Scorps, my DH was adamant about going, no if no buts, sod the DCs, pending exams whatever. He was going and he went. Fortunately he did have a "road to Damascas" conversion and realised what he was doing. If may have been when I made him collect his stuff, contacted solicitors, when I started calling the shots etc and also OW started to show her true colours. But I did start to take control after 3/4 weeks, to get on with my life as it was going to be (solicitor told me I was likely to end up in rented accommodation, on benefits with 4dcs as he had completely f*ed our finances). That was the worse case senario (sp?) and I thought I could live with that - I would still be me and I would have the DC (but not it seems if OW had anything to do with it but that's another story).

One of my dearest friends actually told me to work on the assumption that he is not coming and she was right, you have to get on with things and you will.

I hate to say it again, but it is all pointing to him having someone waiting in the wings - you only have to watch the affair on Coronation Street play out to see the pull of it. And he is saying exactly the same thing as my DH said and nothing, however logical, would/could have convinced him otherwise. Let him go and build your life with your DC, heal yourself first, go to Relate on your own if necessary, and then when you are ready you will find someone who will treat you as you are meant to be treated.

countingto10 · 20/12/2009 17:31

"that he is NOT coming back" oops

MisSalToeKisses · 20/12/2009 17:37

Hi Scorps. I'm really glad to hear you're at your parents now - you need to be in loving surroundings. It is good to hear you say that your behaviour is in response to his actions, I think it is good that you realise this, even if he is too ... well, whatever, to realise that.

Reading back over the last couple of days, I can see you becoming stronger somehow. I know it must surely not feel like it now, but you will be ok. Your friends and family love you more than anything, and like you say, they will be with you to help you pick up the pieces. When he leaves, it will be his loss. A big one at it.

Keep an eye on your health, speak to gp or hv if in doubt. We all care about you so much and are thinking of you.

Scorps · 20/12/2009 21:15

Thanks

I have a CPN and a homestart coming. I'm going to sleep at my mums tomorrow and they have said I'm fine to home birth there if nessecary. I also have put money away and my parents are well off enough to support me until benefits are sorted.

I ate a whole roast at mums

He has just asked for a chat. Wants to go GP tomorrow feels very depressed he said, like he's hanging on to a cliff and scraping down. Says he hasn't eaten all day ( I have been at my mums) an keeps being sick.

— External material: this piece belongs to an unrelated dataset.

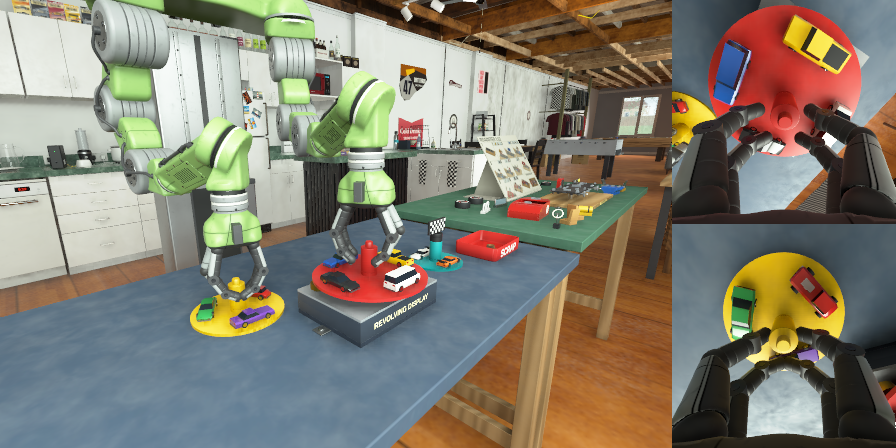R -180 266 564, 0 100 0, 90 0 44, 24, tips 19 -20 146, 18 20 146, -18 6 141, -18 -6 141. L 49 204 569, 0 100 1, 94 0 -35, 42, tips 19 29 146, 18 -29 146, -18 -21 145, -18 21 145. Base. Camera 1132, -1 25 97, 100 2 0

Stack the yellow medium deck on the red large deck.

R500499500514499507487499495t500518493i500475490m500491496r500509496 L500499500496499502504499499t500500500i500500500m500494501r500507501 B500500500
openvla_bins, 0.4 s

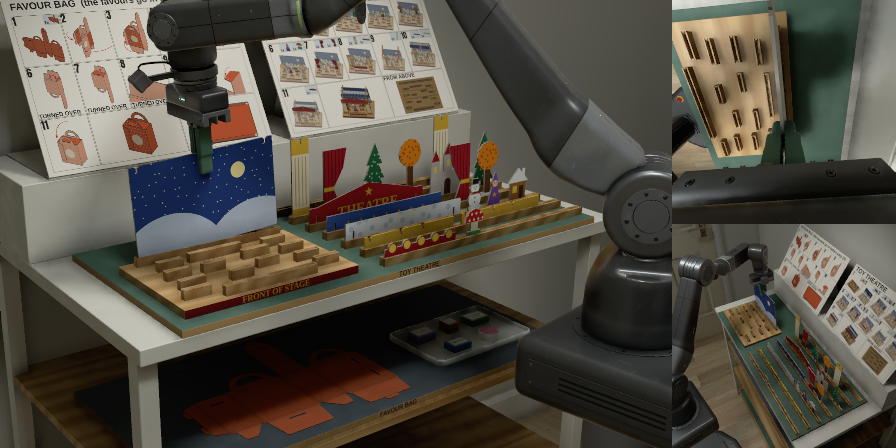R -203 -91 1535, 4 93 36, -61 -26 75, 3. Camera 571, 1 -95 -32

I said u hv friends don't u ( as he keeps throwing in my face) ad he said it's not the same. His family are nothing like mine; mine are amazing and my dad said tonight he would crawl the earth to get to me. They are wonderful and are going to be my tower.

OP posts:
countingto10 · 20/12/2009 22:50

Scorps, he is seeing you getting stronger and getting on with things, your life etc. You are not crumpling without him.

When I made my DH pack his stuff, he actually said the same as your H, that he was hanging on by his fingertips . He was in fact trying to extracate himself from OW who was proving to be a bit of a bunny boiler.

It is wonderful that your family are proving to be your rock - that's what family is for, to be the soft landing for you.

LaDiDaDi · 20/12/2009 23:13

Scorps, have just seen you post on our antenatal thread.

I'm so sorry that all of this is happening to you right now. You have always seemed very strong, sensible and wise on the antenatal thread and I'm so pleased that you have good rl support.

You cannot change your dh's behaviour at the moment and tbh I don't think that you should even try to interpret it as he seems all over the place, from a skim of this thread. Do whatever feels like the right thing to do for you and your lovely dc and take one day at a time. hugs.